No voy a referirme al “suicidio político” de nadie. En Venezuela, ya los hay en tal cantidad que la lista es larga. Voy a referirme, literalmente, al suicidio, a ese dato señalado por las estadísticas, las pocas que hay en el país, que nos hablan de 162 personas que han decidido quitarse la vida y de 32 que lo han intentado en lo que va de este año hasta el mes de mayo. Sin contar las subregistradas bajo el eufemismo de “muertes de intención no determinada”.
Según la periodista, que hace un muy buen artículo en El País de España, eso significa que a final de año tendremos que 400 personas (1,2 suicidios por día) habrán tomado la drástica decisión de matarse, en otras palabras, de que “la vida no vale la pena”.

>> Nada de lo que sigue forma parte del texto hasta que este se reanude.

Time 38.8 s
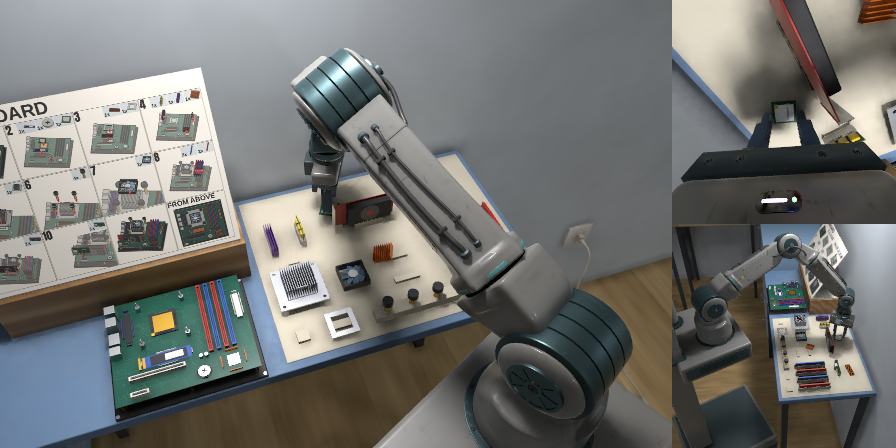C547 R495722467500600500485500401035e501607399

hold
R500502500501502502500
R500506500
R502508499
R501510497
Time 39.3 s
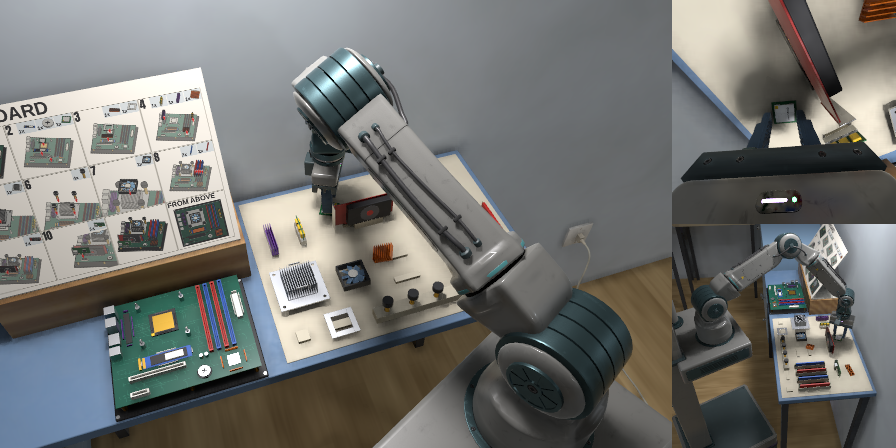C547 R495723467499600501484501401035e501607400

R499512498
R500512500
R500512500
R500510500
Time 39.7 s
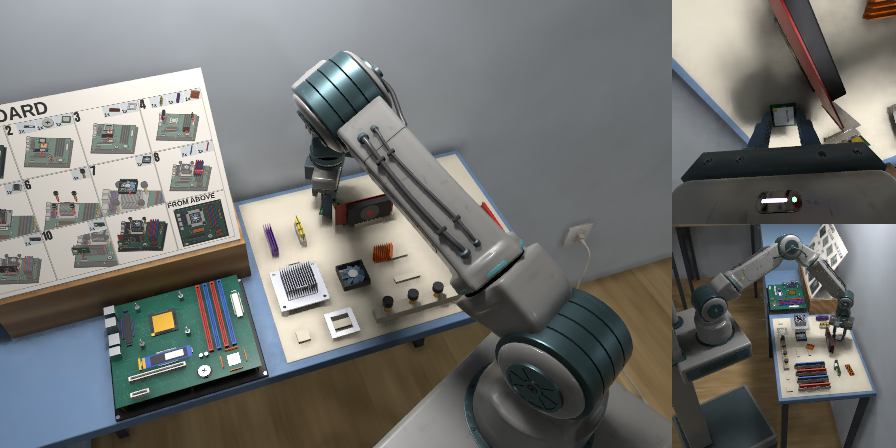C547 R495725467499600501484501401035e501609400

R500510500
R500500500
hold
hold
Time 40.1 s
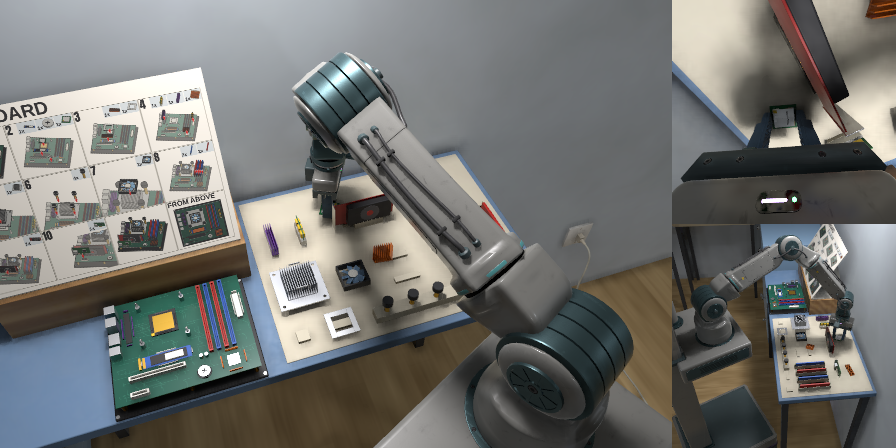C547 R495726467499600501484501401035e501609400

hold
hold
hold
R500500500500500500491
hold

No es un problema que surgió este año. Desde 2015 el país ha experimentado un aumento significativo del suicidio, incluso en niños y jóvenes.
Este año han sido muchos venezolanos, especialmente hombres entre los 30 y 64 años y jóvenes entre 15 y 23 años, según las estadísticas citadas en dicho artículo, que han tomado esa decisión, lo cual habla del estado de ánimo actual de una sociedad que hasta no hace mucho la propaganda oficial nos decía, hasta la náusea, que Venezuela era el segundo o tercer país más feliz del mundo, hasta el punto de que para gestionar tanta felicidad Chávez creó el Viceministerio de la Felicidad, porque tanta felicidad debería tener una gerencia con estatus gerencial.
En el Mito de Sísifo, Camus señala: “No hay más que un problema filosófico serio: el suicidio” y que responder a la cuestión de si “vale la pena vivir la vida” es la pregunta fundamental de la filosofía. Pero todos sabemos que en Venezuela el suicidio que, por las estadísticas mostradas, es ya un fenómeno socialmente visible (Durkheim diría que es “un hecho social”) nadie se suicida motivado por un argumento ontológico.
Hay causas multifactoriales que deben ser necesariamente investigadas, especialmente, el hecho de que 40% de los suicidios se registra en el estado Mérida: la crisis económica y el estrés que produce en la gente que vive en la más absoluta precariedad, el éxodo masivo, que hace del país, un “país de adioses” (Así dice Rulfo de Comala, en Pedro Páramo), esa huida del país que rompió miles de proyectos de vida, que fracturó la continuidad de una vida cotidiana, esa cosa gris en gris que nos proporcionaba la seguridad, la identidad y la saludable certeza de que una vez que nos despertábamos por las mañanas, las cosas seguían allí, porque no hay nada que produzca más placer que el orden y la continuidad de una existencia sin sobresaltos.
Pero hay más, por ejemplo, los duelos no superados de las muertes de seres queridos producidos por la pandemia, que se fueron de esta vida en medio de la más absoluta soledad y desatención y la confirmación que, después de todo, de tanta riqueza malgastada y sustraída por los que han detentado el poder, Venezuela es un país de pobres.
Hace años cuando alguien se suicidaba, la gente se dedicaba a indagar sobre “las penas íntimas” o las dolencias ocasionadas por alguna “enfermedad incurable” sufrida por quien había optado por quitarse la vida. Ya lo he dicho, y se ha dicho, sobre las causas multifactoriales que hoy son la causa del significativo número de suicidios que se producen en el país y seguramente habrá personas que hayan apostado por la “violencia autoinfligida” para matarse por alguna pena de amor, pero hoy había que explorar como la situación antes descrita “ha afectado el estado emocional y personal” de los que se han quedado, también de los que se han ido del país que hoy ha sido privado de sus ilusiones y de sus esperanzas.